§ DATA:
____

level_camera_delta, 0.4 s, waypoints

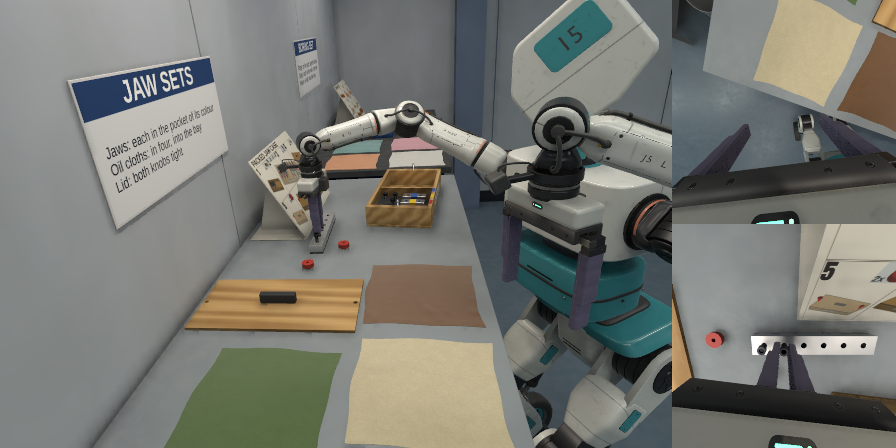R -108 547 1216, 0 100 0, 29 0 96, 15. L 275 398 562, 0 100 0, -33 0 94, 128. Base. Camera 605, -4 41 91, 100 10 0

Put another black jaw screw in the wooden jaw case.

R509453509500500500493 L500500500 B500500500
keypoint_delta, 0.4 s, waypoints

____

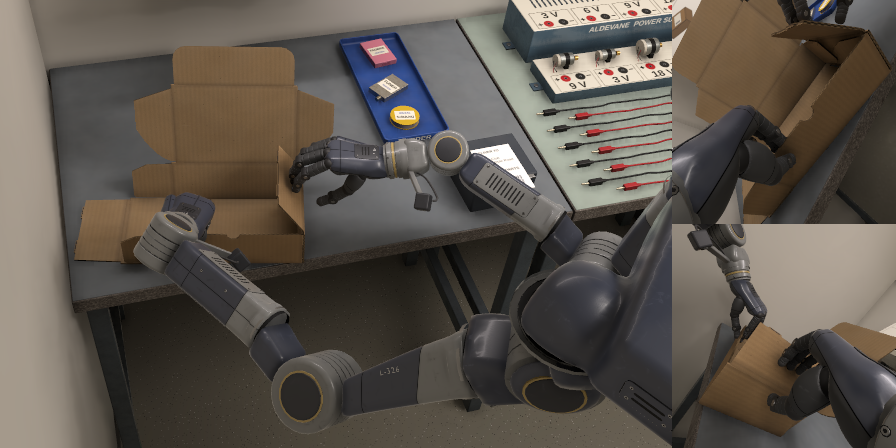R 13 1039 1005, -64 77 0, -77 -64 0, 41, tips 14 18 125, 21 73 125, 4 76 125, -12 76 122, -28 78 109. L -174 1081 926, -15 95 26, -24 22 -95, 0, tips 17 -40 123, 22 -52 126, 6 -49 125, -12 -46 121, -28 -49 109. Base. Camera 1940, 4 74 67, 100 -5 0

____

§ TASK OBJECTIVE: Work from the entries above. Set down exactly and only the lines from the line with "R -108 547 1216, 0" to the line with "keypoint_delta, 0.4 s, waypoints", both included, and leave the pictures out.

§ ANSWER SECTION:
R -108 547 1216, 0 100 0, 29 0 96, 15. L 275 398 562, 0 100 0, -33 0 94, 128. Base. Camera 605, -4 41 91, 100 10 0

Put another black jaw screw in the wooden jaw case.

R509453509500500500493 L500500500 B500500500
keypoint_delta, 0.4 s, waypoints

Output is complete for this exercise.